И ничего не сказала, не изрекла: только в торжественной, стойно церковной, мерцающей полутьме покоя нашарила рукав внука и бережно коснулась сухою ладонью его молодой, мальчишечьей, и мужественной руки. Да ещё, когда бояре начали обсуждать, кому и с кем сопровождать отрока в Орду, поймала на себе взгляд архимандрита Отроча монастыря, строгий, но и ободряющий. Взглядом, молча, ответила: «Внемлю, знаю, что всё в руце божьей, а сердце томит, поделать ничего не могу!»
Так, единым днём, обрела и потеряла внука своего, потому что все, что было после, - долгие сборы людей и добра, наказы боярам, грамоты, явные и тайные речи, - всё было уже: проводы, проводы, проводы! А она уже досыти напровожалась своих близких в Орду. Досыти! Глаза б не видали!

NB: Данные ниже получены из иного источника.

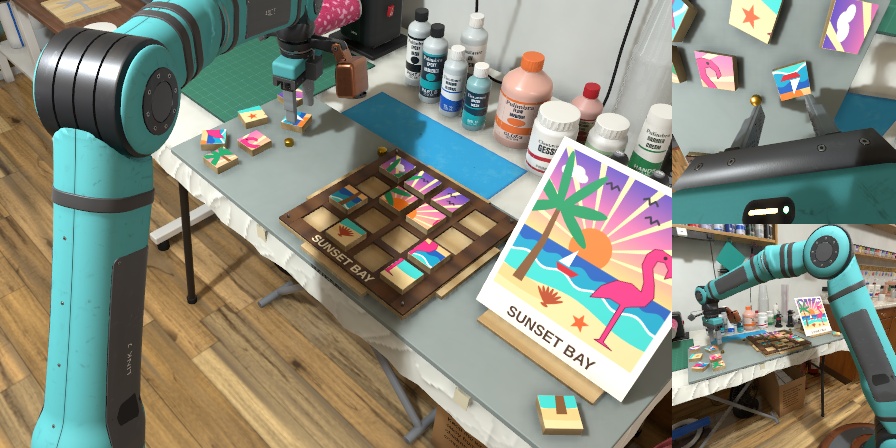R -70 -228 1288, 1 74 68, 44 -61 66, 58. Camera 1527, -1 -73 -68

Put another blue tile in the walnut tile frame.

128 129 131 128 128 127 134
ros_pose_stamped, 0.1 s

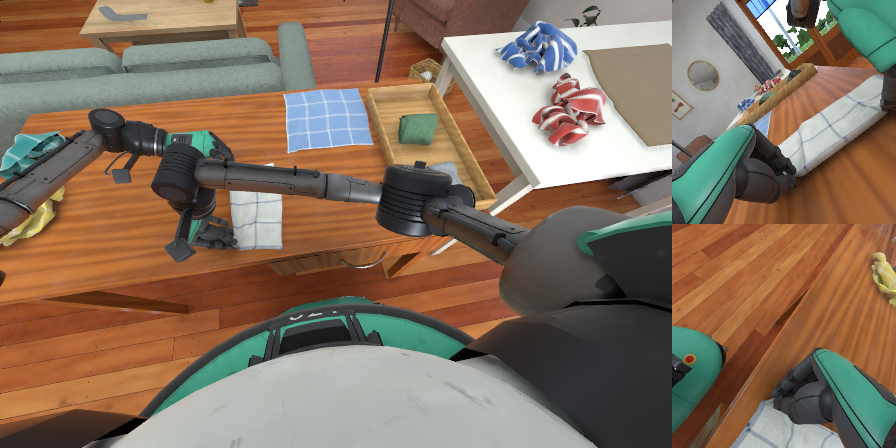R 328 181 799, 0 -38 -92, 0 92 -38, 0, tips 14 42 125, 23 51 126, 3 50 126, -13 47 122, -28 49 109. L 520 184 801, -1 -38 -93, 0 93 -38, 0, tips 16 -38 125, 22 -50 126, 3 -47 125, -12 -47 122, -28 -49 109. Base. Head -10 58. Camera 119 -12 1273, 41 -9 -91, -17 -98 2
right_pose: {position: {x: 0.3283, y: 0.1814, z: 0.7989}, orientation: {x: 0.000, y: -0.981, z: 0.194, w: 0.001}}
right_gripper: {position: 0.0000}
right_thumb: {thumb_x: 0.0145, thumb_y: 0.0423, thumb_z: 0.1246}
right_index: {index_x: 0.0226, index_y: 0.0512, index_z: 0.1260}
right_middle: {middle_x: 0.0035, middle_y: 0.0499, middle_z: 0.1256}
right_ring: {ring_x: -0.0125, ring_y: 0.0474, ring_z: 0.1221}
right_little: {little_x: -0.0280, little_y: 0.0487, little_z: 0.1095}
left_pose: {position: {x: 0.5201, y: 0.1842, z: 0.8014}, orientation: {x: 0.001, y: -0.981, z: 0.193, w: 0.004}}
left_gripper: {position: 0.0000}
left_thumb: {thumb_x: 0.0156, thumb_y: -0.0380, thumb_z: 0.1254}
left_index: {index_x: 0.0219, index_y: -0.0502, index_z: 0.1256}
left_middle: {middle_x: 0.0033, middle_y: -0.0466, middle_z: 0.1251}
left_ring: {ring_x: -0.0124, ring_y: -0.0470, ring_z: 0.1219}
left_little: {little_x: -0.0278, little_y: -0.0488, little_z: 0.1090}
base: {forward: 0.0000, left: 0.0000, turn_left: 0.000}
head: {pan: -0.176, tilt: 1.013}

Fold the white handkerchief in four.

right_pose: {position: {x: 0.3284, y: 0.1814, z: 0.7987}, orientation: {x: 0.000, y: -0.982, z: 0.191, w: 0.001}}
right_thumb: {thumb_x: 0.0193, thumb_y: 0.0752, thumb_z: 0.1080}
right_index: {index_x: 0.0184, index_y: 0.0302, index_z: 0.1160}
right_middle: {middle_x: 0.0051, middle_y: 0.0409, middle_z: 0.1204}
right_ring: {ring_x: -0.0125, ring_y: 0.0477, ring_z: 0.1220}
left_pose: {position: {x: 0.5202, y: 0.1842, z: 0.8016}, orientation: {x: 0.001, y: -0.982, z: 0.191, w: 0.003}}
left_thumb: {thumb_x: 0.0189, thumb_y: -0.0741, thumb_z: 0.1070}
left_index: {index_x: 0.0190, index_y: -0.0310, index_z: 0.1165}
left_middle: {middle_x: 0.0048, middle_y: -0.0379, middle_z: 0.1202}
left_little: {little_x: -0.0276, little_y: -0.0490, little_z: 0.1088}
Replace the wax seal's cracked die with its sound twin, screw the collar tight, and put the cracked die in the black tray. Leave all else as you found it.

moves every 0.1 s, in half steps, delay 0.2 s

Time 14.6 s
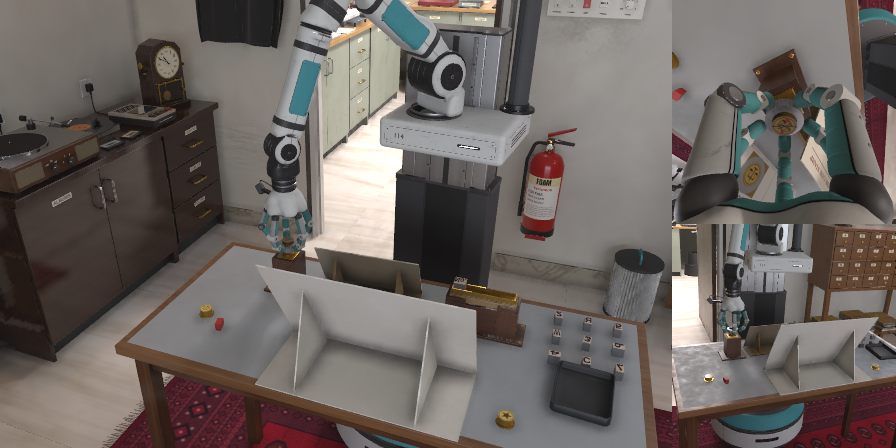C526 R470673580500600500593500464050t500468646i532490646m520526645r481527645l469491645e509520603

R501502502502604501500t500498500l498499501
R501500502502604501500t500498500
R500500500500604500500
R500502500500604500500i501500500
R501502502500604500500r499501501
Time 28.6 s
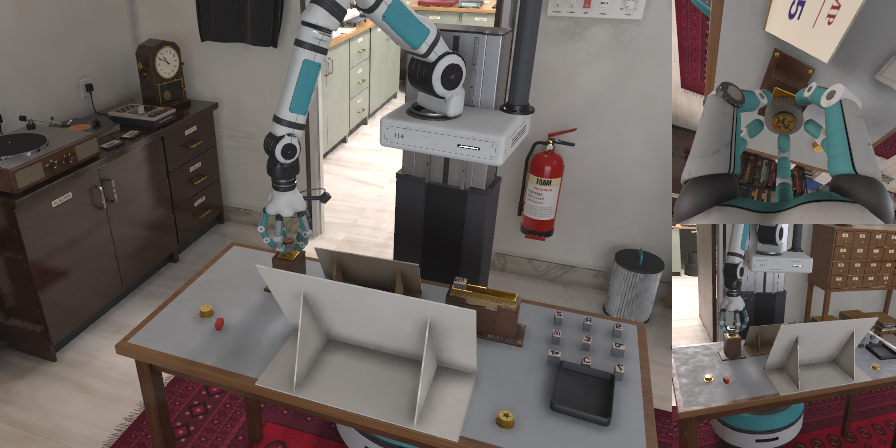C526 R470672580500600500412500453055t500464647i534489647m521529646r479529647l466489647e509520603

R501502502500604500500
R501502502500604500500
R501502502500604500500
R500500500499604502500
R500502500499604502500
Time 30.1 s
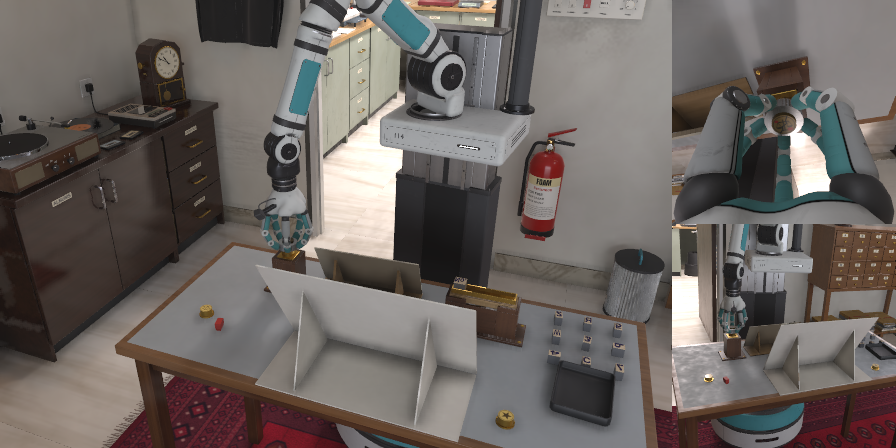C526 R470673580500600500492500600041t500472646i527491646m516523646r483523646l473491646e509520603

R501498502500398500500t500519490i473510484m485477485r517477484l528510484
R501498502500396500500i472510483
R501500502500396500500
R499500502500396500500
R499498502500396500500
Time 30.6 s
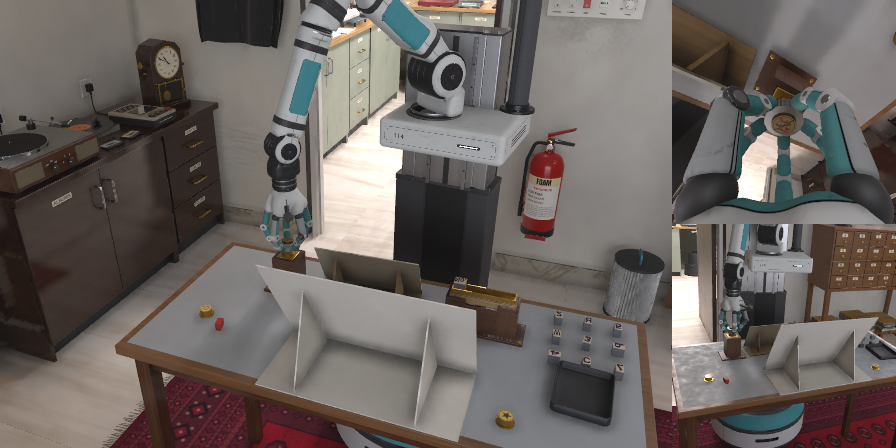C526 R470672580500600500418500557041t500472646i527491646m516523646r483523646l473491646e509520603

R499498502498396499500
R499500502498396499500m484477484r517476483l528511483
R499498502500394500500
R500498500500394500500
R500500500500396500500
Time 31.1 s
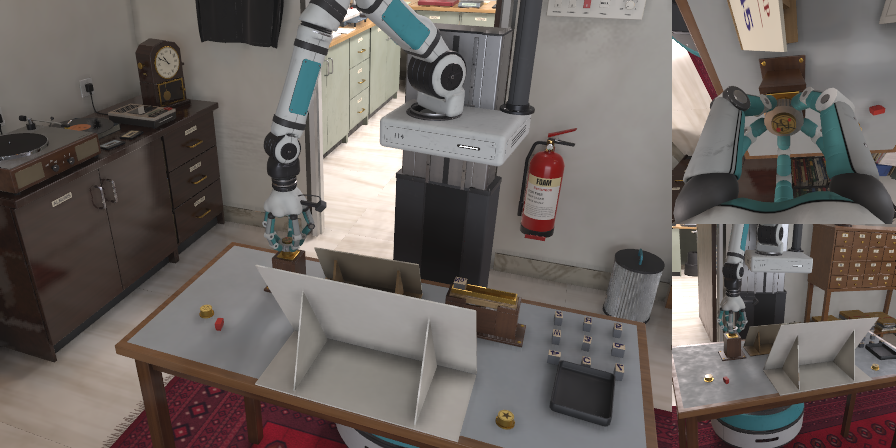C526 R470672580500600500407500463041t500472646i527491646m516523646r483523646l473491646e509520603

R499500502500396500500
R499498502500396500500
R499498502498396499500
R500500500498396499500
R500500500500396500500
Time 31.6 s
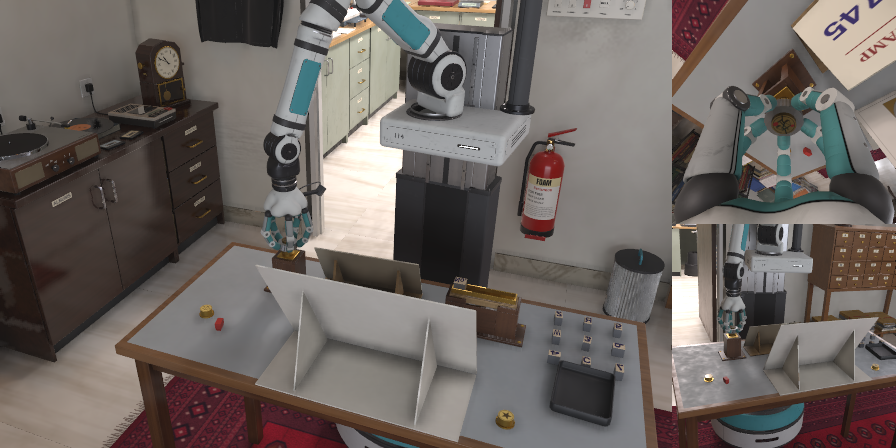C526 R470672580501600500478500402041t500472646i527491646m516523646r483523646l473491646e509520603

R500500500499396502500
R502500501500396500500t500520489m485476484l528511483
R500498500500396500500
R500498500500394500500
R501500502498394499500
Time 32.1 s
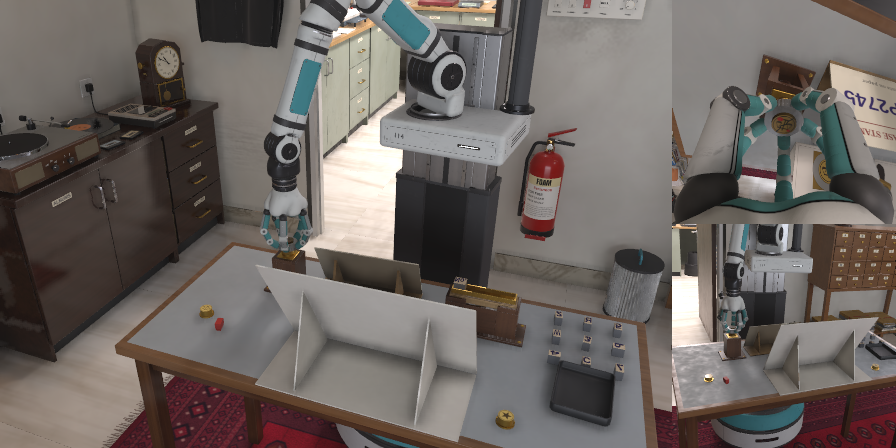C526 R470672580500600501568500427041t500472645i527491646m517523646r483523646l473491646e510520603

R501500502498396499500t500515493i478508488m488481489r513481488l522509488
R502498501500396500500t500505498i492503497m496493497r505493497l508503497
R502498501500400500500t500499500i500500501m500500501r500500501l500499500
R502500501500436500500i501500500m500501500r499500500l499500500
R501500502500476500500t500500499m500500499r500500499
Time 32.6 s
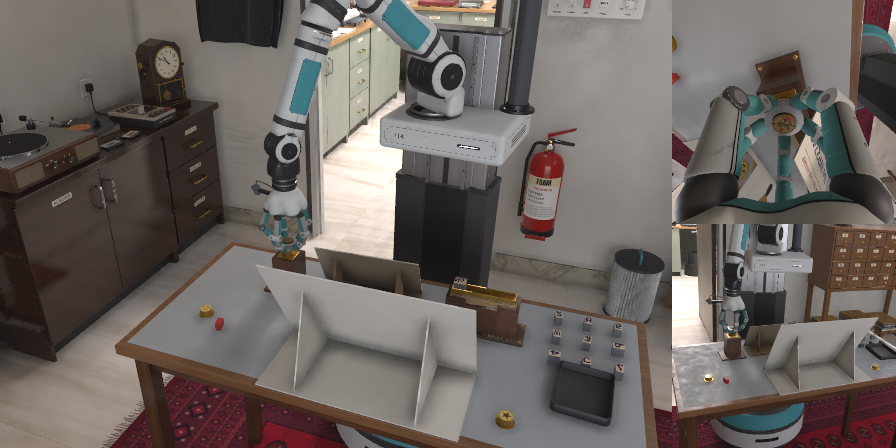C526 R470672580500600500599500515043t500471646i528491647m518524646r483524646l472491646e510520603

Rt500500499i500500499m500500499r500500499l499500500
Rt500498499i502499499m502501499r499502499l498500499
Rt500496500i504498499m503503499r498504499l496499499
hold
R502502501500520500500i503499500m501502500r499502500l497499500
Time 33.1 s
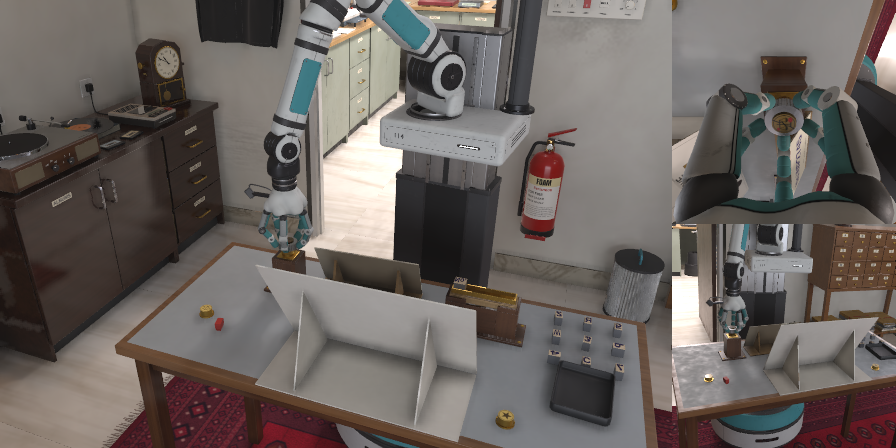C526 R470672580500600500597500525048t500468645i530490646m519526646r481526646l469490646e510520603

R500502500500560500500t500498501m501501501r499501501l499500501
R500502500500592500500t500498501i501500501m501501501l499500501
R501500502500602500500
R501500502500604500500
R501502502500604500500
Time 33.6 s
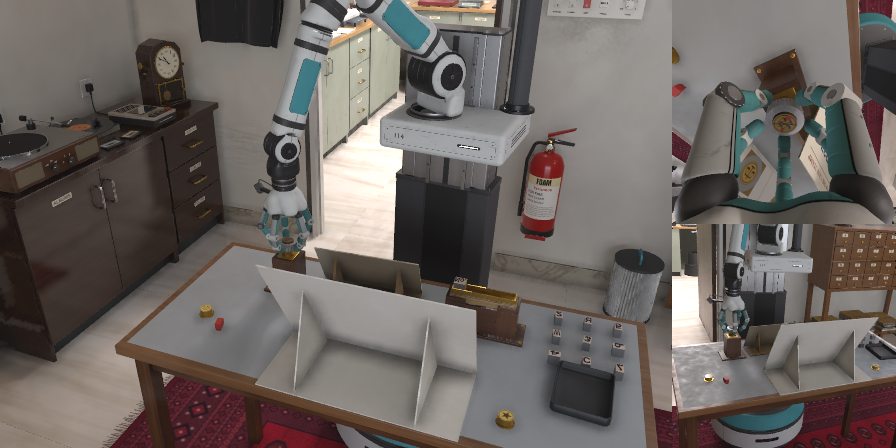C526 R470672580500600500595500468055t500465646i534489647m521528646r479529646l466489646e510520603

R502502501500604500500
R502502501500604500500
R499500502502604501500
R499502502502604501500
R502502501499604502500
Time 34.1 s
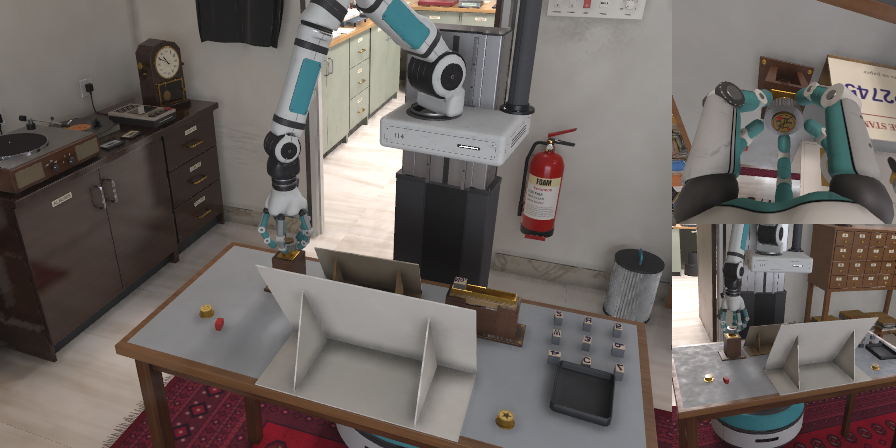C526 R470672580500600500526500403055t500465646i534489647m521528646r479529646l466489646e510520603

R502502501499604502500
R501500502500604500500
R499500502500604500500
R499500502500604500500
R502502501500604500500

А ничего не можно содеять иного. Понимала сама. Не свержено иго ордынское, и не скоро ослабнет Орда. Или скоро? Или только их робость и мешает тому, неизбежному, жданному? Отместью за поруганные святыни, за кровь, за смерть, за гибель близких, любимых, родных?! И всё равно! Надо ехать, клонить голову. Просить у хана Узбека своей собины, волости своей… Хорошо московскому князю: за кажен поклон по княжеству дарят, а им? А ей? А сыну её, Александру? Но не пришло время железом решать споры с Ордой! Пока ещё не пришло. Или пришло уже, и лишь рознь да робость мешают им ниспровергнуть проклятое иго? Да лесть московская, подлая прелесть Иванова! Его, а не Юрия следовало изгубить в Орде!
Глава 3
Зима проходила, и уже в самом деле пахло весной. Протаивала земля на валах, обнажая сухую прошлогоднюю траву, кричали птицы. Волга засинела, вот-вот уже и тронет, с хрустом ломая лёд. Уже давно воротил из Орды Иван Данилыч Московский, привезя новое пожалованье - на Дмитров. Передавали, князя Бориса по его, Иванову, навету уморили в Орде. Подступила пахота, потом сев. Скупые весточки из Сарая не радовали. Только и знатья было, что жив. Летом Иван замирился с Новым Городом, видно, прознал что-то. Свалили покос, потом страду осеннюю. Возили хлеб, молотили. А она, строжа посельских и старост, только одно думала: как-то там? Узбек кочевал, внука, верно, увёз с собою, совсем и вестей не стало!